Indossa la tua maschera migliore, spogliati quel che basta e regala alla cinepresa quello che il pubblico brama per noia - o per assuefazione.
Come già accennato, artisticamente siamo a un livello altissimo: nonostante gli anni, rimane visivamente accattivante e intriso di saporitissime vibe quasi vintage che trasmettono magia; un chara design espressamente caratteristico e inconfondibile. Ognuno di questi elementi crea un amalgama gradevole che sprigiona il meglio nelle animazioni (primi piani eccezionalmente espressivi, sguardi e silenzi spaventosamente eloquenti) e nelle scene più importanti della vicenda.

Mima sta quindi cambiando carriera.
Ha deciso di intraprendere la strada da solista, irta di pericoli, compromessi e scommesse, ma, guardandosi allo specchio, continua a farsi forza e coraggio: perché mai non dovrebbe farcela?
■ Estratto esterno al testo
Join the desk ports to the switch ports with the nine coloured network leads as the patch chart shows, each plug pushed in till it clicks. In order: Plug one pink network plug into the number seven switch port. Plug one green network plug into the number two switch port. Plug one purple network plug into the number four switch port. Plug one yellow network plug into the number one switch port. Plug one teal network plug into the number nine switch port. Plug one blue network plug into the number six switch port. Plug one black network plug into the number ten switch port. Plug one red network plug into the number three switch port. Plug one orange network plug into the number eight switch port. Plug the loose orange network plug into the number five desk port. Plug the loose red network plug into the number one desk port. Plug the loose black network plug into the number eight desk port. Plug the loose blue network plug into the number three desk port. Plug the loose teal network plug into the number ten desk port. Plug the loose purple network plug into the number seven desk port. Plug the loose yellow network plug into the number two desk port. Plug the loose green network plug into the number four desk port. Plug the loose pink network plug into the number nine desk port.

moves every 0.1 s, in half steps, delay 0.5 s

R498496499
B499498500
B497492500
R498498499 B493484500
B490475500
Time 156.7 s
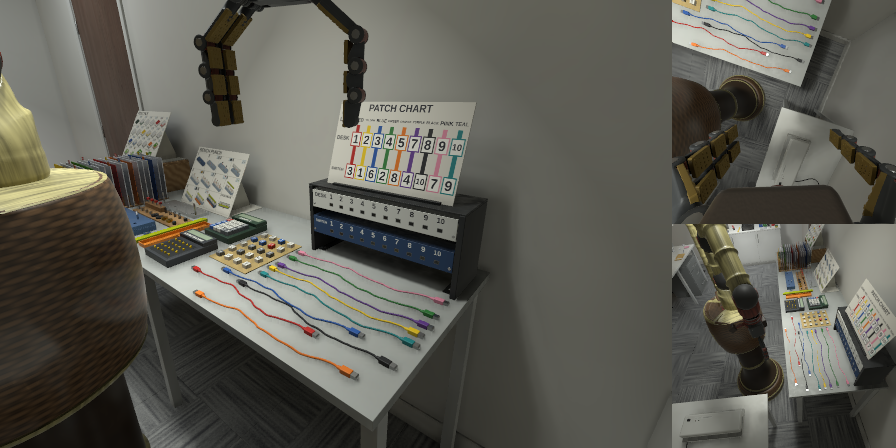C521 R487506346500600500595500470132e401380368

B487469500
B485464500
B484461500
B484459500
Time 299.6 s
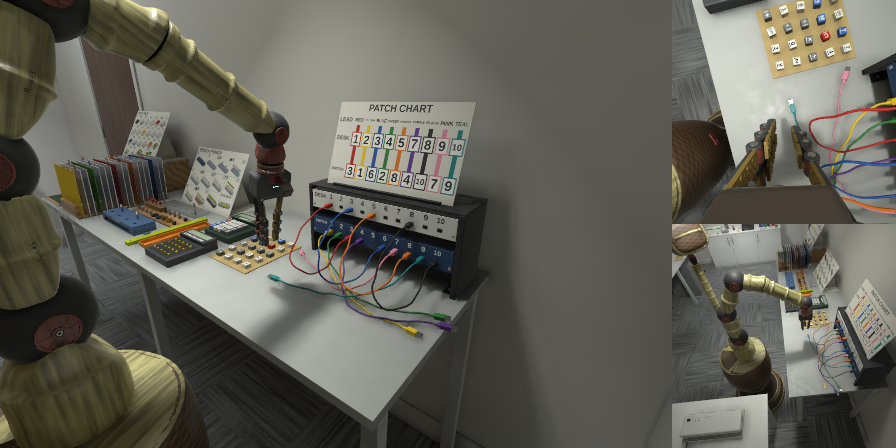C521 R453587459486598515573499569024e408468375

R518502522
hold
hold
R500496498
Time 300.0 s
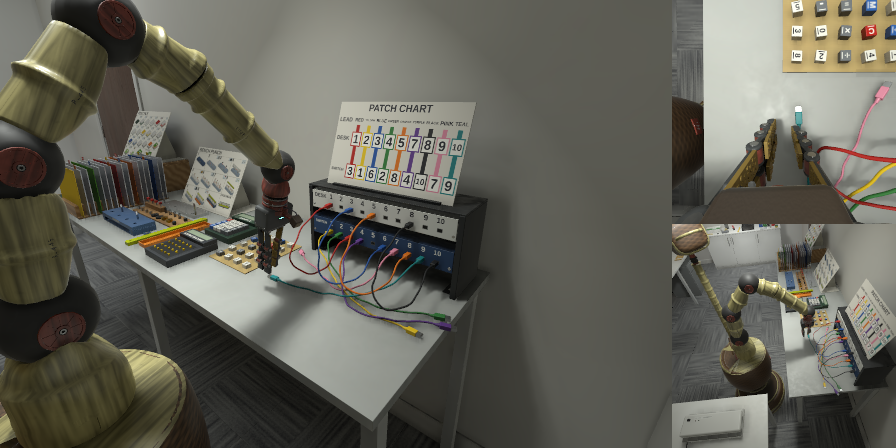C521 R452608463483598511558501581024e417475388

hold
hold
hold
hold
Certo, il fatto di fissarsi allo specchio è un modo per guardarsi dentro e spronarsi, infondersi coraggio, determinazione. Tentare di smuovere l’anima.
Ma chi è, esattamente, quella persona allo specchio? È davvero lei stessa?
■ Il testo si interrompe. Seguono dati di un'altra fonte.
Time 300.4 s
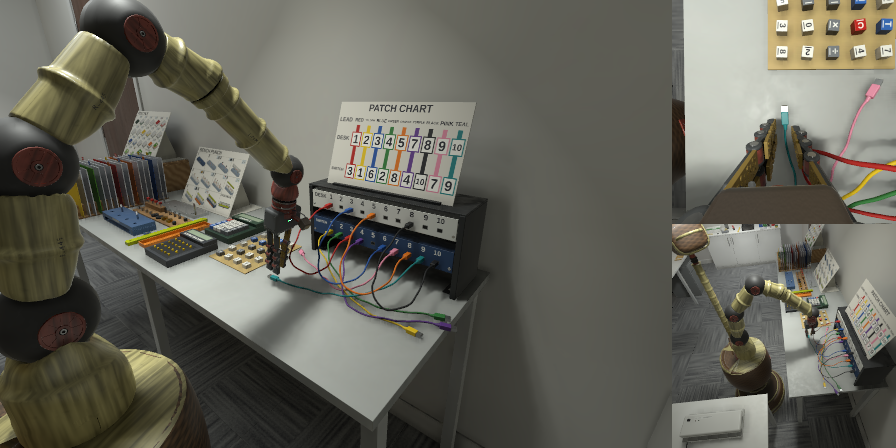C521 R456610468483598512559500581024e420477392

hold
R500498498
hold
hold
Quanti aspetti della nostra persona non sappiamo di conoscere, fin quando non si creano le condizioni necessarie nelle quali questo aspetto verrà istintivamente a galla?
I minuti passano e questo slice of life fittizio assume i contorni di un giallo noir, tramutando le consuete sonorità che solitamente accompagnano i lavori di Kon in versioni più cupe e sinistre. Brani sempre più cacofonici e disturbanti prendono per mano lo spettatore e lo accompagnano alle pendici d’una selva oscura, misteriosa, ricca di grattacieli e strade notturne illuminate malamente, ove di tanto in tanto ombre sinistre scivolano al di fuori del campo visivo, ispirando inquietudine e angoscia.
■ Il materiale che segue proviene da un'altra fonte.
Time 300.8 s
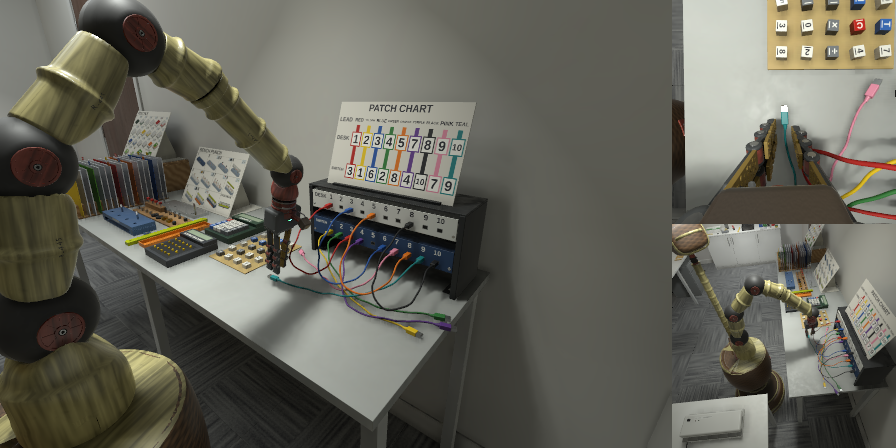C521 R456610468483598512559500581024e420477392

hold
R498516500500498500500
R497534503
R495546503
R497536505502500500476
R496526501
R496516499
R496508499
Così, il percorso della protagonista, che da idol sempre sorridente, bambolina perfetta per il sollazzo di migliaia di fanatici, diviene attrice disinibita di un mondo corrotto fino al midollo, comincia a sprofondare in una spirale di sfrenata morbosità, esattamente alla stregua di alcune scene che Mima deciderà di accettare pur di continuare a recitare la sua non-parte: scene di sesso, uno stupro di gruppo simulato, mettendo in risalto il marcio della cinematografia di bassa lega, segmenti proposti da Kon in una chiave talmente sofferta, confusa e disturbante, da divenire scene animate ormai iconiche a cui tutt’oggi si fa riferimento, in quanto pietre miliari dell’animazione moderna.
Ed eccolo, il vero stupro: sotto un brano dal ritmo lento, fastidiosamente cadenzato, i veri violentatori non sono altro che i fruitori del prodotto carnale-mediatico, falsi fan accaniti della loro eroina di plastica, attuatori dell’equazione ove la morbosità dello spettatore risulta direttamente proporzionale al bisogno di possedere idoli piuttosto che ideali, sfondo all’interno della cornice di un degrado quotidiano silente, poco accusato, una sorridente depravazione divenuta quasi fenomeno sociale studiato da anni.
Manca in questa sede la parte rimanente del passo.